Clinical Visit Management
Clinical Visit Management
A Visit is the core clinical record created each time a patient is seen by a provider. It captures the chief complaint, diagnoses, clinical notes, and links to prescriptions and lab orders generated during the encounter.
Accessing Visits
Go to Visits in the sidebar to see all recorded visits. You can search by patient name, visit code, or date.
Filtering Visits
| Filter | Description |
|---|---|
| Date range | Show visits within a specific period |
| Doctor / Provider | Filter by the attending provider |
| Status | Filter by visit completion status |
| Search | Search by patient name or visit code |
Creating a New Visit
Visits are typically created in one of two ways:
From the Queue (Recommended)
- Go to Queue.
- Find the patient whose status is Waiting or In Progress.
- Click Start Visit (or open the patient row and click the visit link).
- A new visit is pre-populated with the patient and queue vitals.
From the Visits Page
- Go to Visits → New Visit.
- Search for and select the Patient.
- Fill in the visit details.
Visit Form Fields
Basic Information
| Field | Description |
|---|---|
| Patient | Required — the patient being seen |
| Doctor / Provider | The attending provider |
| Visit Date | Defaults to today |
| Visit Type | Consultation, Follow-up, Emergency, Procedure, etc. |
| Associated Appointment | Link to an existing appointment (optional) |
Chief Complaint
Enter the primary reason the patient is visiting in the Chief Complaint field. This is a free-text field (e.g., "persistent cough for 3 days", "follow-up for hypertension").
Diagnoses
Add one or more diagnoses to the visit:
- Click Add Diagnosis.
- Search by ICD-10 code or description (autocomplete is available).
- Select the matching diagnosis from the suggestions.
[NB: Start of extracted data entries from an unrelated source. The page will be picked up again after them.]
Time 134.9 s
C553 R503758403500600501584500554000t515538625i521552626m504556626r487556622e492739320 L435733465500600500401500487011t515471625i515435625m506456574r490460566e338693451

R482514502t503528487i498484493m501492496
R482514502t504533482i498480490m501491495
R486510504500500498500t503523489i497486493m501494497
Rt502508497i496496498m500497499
- Check Primary Diagnosis for the main finding.
- Repeat to add secondary diagnoses.
Multiple diagnoses can be added to a single visit. The primary diagnosis is highlighted in reports and summaries.
Clinical Notes
Use the Notes field for SOAP notes, physical examination findings, treatment plans, or any other free-text documentation.
Vitals
If vitals were recorded in the Queue, they are automatically pulled into the visit. You can view and update them here:
- Blood Pressure, Heart Rate, Respiratory Rate, Temperature, SpO₂, Height, Weight, BMI.
Follow-up
Set a Follow-up Date if the patient needs to return. This date appears on the visit summary and can trigger follow-up reminders.
Visit Statuses
| Status | Meaning |
|---|---|
| In Progress | Visit is open and being documented |
| Completed | Documentation is finished; visit is closed |
| Cancelled | Visit was cancelled or patient left |
Provider Sign-off
To finalize a visit, the provider adds a Digital Signature:
- Scroll to the Signature section.
- Enter the provider name in the signature field.
- Click Sign Visit.
Once signed, the visit is timestamped with the provider name and sign time. Signed visits are marked as completed.
Linking Actions to a Visit
From within an open visit, you can directly create linked records:
| Action | Result |
|---|---|
| New Prescription | Creates a prescription linked to this visit |
| New Lab Order | Creates a lab order linked to this visit |
| New Referral | Creates a referral linked to this visit |
| New Invoice | Opens the invoice form pre-linked to this visit |
All linked records appear in the patient's profile under their respective tabs.
Viewing Visit History
From the Patient Profile, click the Visits tab to see a chronological list of all past visits. Each entry shows:
- Visit code and date
- Provider name
- Chief complaint summary
- Primary diagnosis
- Status
Click any visit to open the full record.
Tips
- Always link visits to an appointment or queue entry when possible — this creates a clean audit trail.
- The ICD-10 search in the Diagnoses field supports both code lookup (e.g., J06.9) and text search (e.g., "upper respiratory").
- Set a follow-up date for patients with chronic conditions to ensure they return on schedule.
- Visits cannot be deleted to preserve the medical record. If an error was made, edit the visit and document the correction in the notes field.